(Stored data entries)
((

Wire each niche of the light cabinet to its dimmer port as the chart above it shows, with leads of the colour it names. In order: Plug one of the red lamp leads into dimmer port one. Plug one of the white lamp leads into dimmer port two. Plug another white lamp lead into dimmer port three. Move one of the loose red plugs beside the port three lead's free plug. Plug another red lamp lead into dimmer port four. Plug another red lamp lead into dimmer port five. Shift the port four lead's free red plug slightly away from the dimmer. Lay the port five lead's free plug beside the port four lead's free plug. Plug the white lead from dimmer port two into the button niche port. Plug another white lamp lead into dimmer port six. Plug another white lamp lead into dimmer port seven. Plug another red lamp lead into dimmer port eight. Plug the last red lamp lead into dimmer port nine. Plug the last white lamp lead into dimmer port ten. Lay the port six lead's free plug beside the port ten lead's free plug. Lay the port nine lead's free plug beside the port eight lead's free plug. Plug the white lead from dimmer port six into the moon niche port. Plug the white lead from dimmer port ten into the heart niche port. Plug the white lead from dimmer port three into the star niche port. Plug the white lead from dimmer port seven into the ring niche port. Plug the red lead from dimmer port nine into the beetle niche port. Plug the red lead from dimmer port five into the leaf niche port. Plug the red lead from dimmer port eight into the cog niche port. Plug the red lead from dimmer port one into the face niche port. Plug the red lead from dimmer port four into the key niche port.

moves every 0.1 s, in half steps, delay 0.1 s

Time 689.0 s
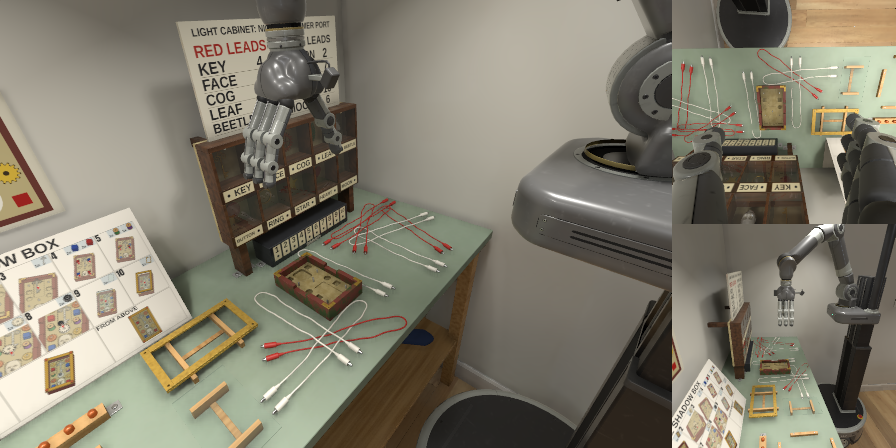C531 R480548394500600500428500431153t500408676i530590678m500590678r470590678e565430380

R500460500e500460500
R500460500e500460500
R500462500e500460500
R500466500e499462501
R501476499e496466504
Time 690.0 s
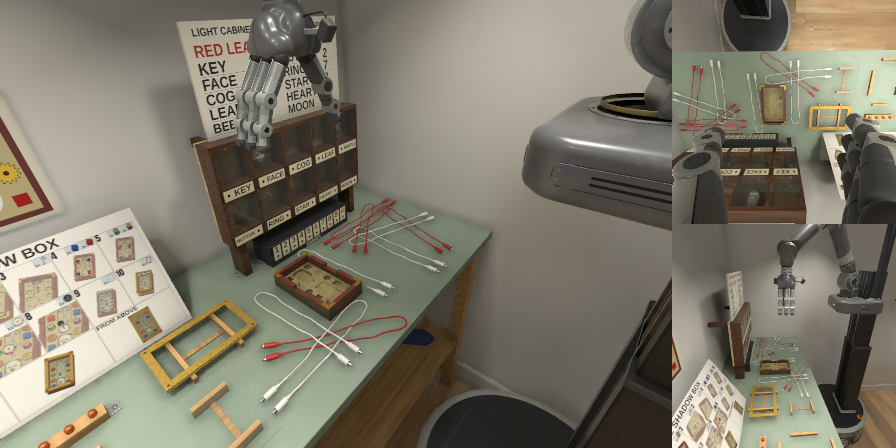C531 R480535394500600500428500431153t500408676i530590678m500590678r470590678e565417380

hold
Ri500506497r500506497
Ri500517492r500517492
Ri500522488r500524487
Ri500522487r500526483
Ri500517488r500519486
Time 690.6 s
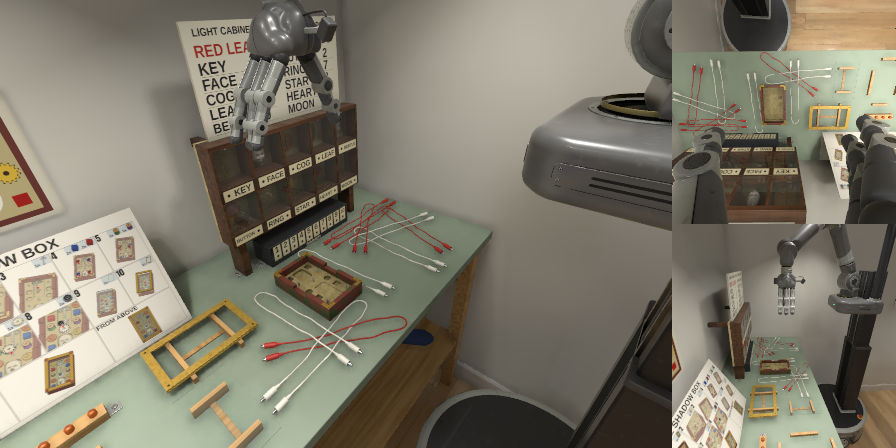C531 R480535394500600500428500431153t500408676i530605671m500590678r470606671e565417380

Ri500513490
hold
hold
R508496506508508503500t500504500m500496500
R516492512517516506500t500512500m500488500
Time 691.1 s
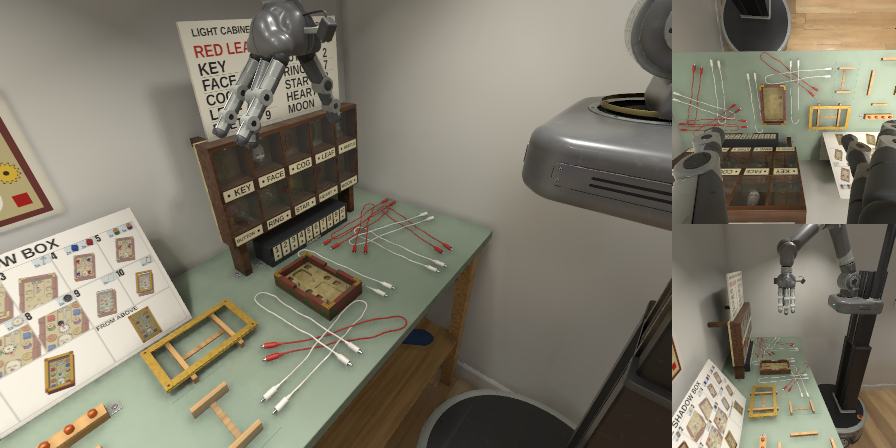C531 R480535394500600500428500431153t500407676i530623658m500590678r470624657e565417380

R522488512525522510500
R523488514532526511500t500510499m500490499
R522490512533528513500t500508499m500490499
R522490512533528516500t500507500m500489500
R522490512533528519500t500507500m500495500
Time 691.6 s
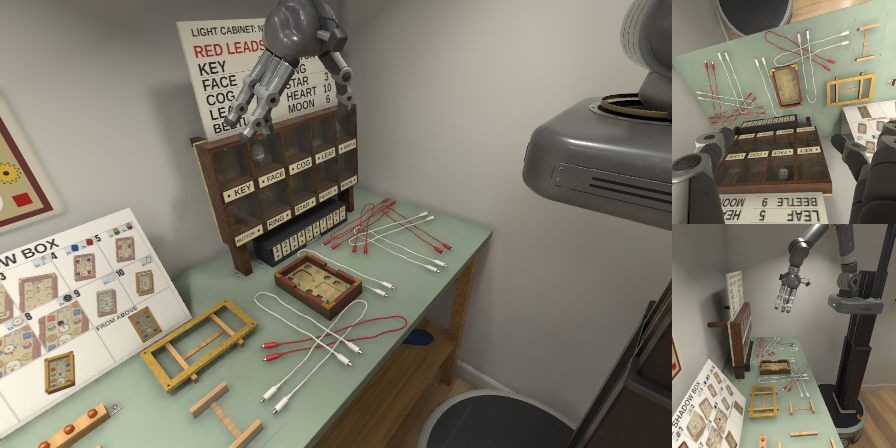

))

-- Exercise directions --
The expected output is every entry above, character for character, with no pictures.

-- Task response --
Wire each niche of the light cabinet to its dimmer port as the chart above it shows, with leads of the colour it names. In order: Plug one of the red lamp leads into dimmer port one. Plug one of the white lamp leads into dimmer port two. Plug another white lamp lead into dimmer port three. Move one of the loose red plugs beside the port three lead's free plug. Plug another red lamp lead into dimmer port four. Plug another red lamp lead into dimmer port five. Shift the port four lead's free red plug slightly away from the dimmer. Lay the port five lead's free plug beside the port four lead's free plug. Plug the white lead from dimmer port two into the button niche port. Plug another white lamp lead into dimmer port six. Plug another white lamp lead into dimmer port seven. Plug another red lamp lead into dimmer port eight. Plug the last red lamp lead into dimmer port nine. Plug the last white lamp lead into dimmer port ten. Lay the port six lead's free plug beside the port ten lead's free plug. Lay the port nine lead's free plug beside the port eight lead's free plug. Plug the white lead from dimmer port six into the moon niche port. Plug the white lead from dimmer port ten into the heart niche port. Plug the white lead from dimmer port three into the star niche port. Plug the white lead from dimmer port seven into the ring niche port. Plug the red lead from dimmer port nine into the beetle niche port. Plug the red lead from dimmer port five into the leaf niche port. Plug the red lead from dimmer port eight into the cog niche port. Plug the red lead from dimmer port one into the face niche port. Plug the red lead from dimmer port four into the key niche port.

moves every 0.1 s, in half steps, delay 0.1 s

Time 689.0 s
C531 R480548394500600500428500431153t500408676i530590678m500590678r470590678e565430380

R500460500e500460500
R500460500e500460500
R500462500e500460500
R500466500e499462501
R501476499e496466504
Time 690.0 s
C531 R480535394500600500428500431153t500408676i530590678m500590678r470590678e565417380

hold
Ri500506497r500506497
Ri500517492r500517492
Ri500522488r500524487
Ri500522487r500526483
Ri500517488r500519486
Time 690.6 s
C531 R480535394500600500428500431153t500408676i530605671m500590678r470606671e565417380

Ri500513490
hold
hold
R508496506508508503500t500504500m500496500
R516492512517516506500t500512500m500488500
Time 691.1 s
C531 R480535394500600500428500431153t500407676i530623658m500590678r470624657e565417380

R522488512525522510500
R523488514532526511500t500510499m500490499
R522490512533528513500t500508499m500490499
R522490512533528516500t500507500m500489500
R522490512533528519500t500507500m500495500
Time 691.6 s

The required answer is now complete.